Neurologic/CNS ...Orally, ginger may cause sedation, drowsiness, or dizziness (16306,17933,51845).
General
...Orally, peony seems to be well tolerated when used alone and as part of Chinese herbal formulas.
Most Common Adverse Effects:
Orally: Abdominal distension, anorexia, diarrhea, gastrointestinal discomfort, nausea.
Topically: Dermatitis.
Dermatologic ...Topically, peony has been reported to cause contact dermatitis (13555).
Endocrine ...Orally, a specific traditional Chinese medicine preparation called DDT has been reported to lower follicle-stimulating hormone (FSH) levels and increase estradiol levels. It is not known if this effect is due to peony or the other ingredients (48404). Another specific traditional Chinese medicine preparation, Toki-shakuyaku-san, has been reported to increase plasma progesterone levels in some patients. It is not known if this effect is due to peony or the other ingredients (15294).
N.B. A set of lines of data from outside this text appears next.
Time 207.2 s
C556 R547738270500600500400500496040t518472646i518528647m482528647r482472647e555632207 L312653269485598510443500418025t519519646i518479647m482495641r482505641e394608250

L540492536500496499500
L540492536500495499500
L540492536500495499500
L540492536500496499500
Gastrointestinal ...Orally, peony and total glucosides of peony (TGP) have been reported to cause gastrointestinal discomfort, including abdominal distension, anorexia, diarrhea, and nausea, in some patients (13538,92785,97949,98466,100992). In one clinical study, diarrhea was reported in 5% of patients taking TGP 600 mg three times daily for 24 weeks versus 1% of patients taking placebo (100992).
Hematologic ...Orally, there is one case report of easy gum bleeding, epistaxis, and skin bruising with an international normalized ratio (INR) above 6 in a 61-year-old male who was previously stable on warfarin therapy. This patient had switched from one brand of quilinggao, a popular Chinese herbal product, to another brand 5 days prior. This product contained Fritillaria spp. (beimu), Paeonia rubra, Chinese peony (chishao), Lonicera japonica (jinyinhua), and Poncirus trifoliata (jishi). The patient's INR decreased to 1.9 after temporary withdrawal of warfarin therapy. Upon re-initiation of quilinggao, his INR increased to 5.2. It is not known if the increased INR is due to peony or the other ingredients (68343).
General
...Orally and intravenously, safflower oil seems to be well tolerated.
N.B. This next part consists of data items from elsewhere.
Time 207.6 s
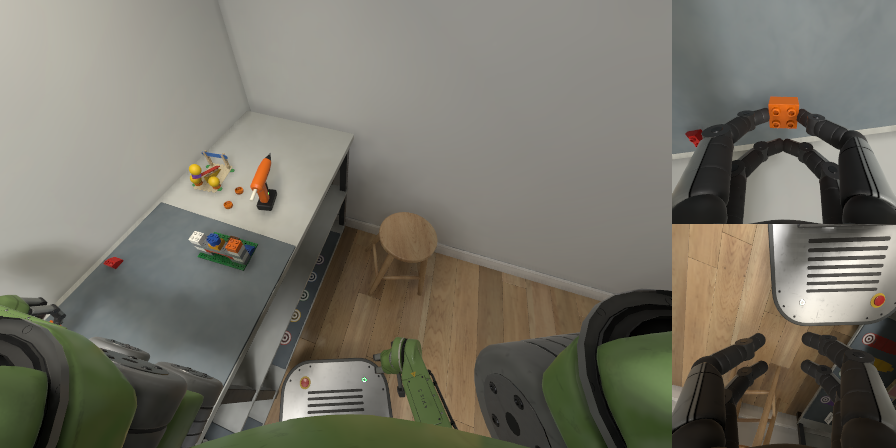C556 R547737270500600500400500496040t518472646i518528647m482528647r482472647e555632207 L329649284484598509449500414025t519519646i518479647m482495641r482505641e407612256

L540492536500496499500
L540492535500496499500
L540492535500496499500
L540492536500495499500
Serious Adverse Effects (Rare):
Orally: Liver failure.
Dermatologic ...Intravenously, safflower yellow, a constituent of safflower flower, can cause skin rash (94038,94041). In one case, adjusting the rate of the drip improved the rash (94041).
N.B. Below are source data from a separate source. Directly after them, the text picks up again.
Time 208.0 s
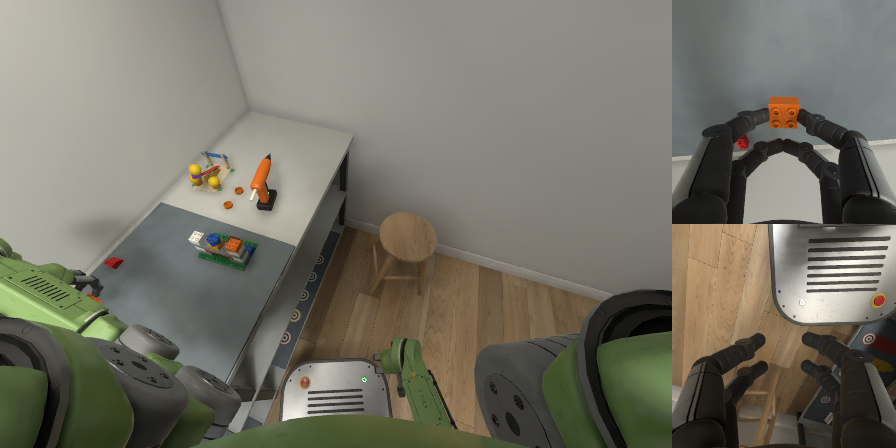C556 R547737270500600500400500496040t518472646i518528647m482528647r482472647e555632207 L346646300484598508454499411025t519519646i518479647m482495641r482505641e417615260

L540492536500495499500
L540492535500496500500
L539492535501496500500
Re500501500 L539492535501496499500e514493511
Hepatic ...Orally, safflower oil has been associated with liver failure. There are at least 7 case reports of acute liver failure requiring liver transplant that are probably associated with over-use of safflower oil, usually for weight loss purposes. However, it is not clear what dose or duration of safflower use led to liver failure in these cases (99138).
Immunologic ...Safflower can cause an allergic reaction in individuals sensitive to the Asteraceae/Compositae family. Members of this family include ragweed, chrysanthemums, marigolds, daisies, and many other herbs.
General ...Orally, zizyphus fruit extract and powder seem to be well tolerated.
Gastrointestinal ...Orally, zizyphus fruit extract was associated with three cases of mild diarrhea in newborn infants (93306). Zizyphus seed extract was associated with one case of dry mouth and one case of increased bowel movements in a small clinical study (107921).
Neurologic/CNS ...Orally, zizyphus seed extract was associated with two cases of headache in a small clinical study (107921).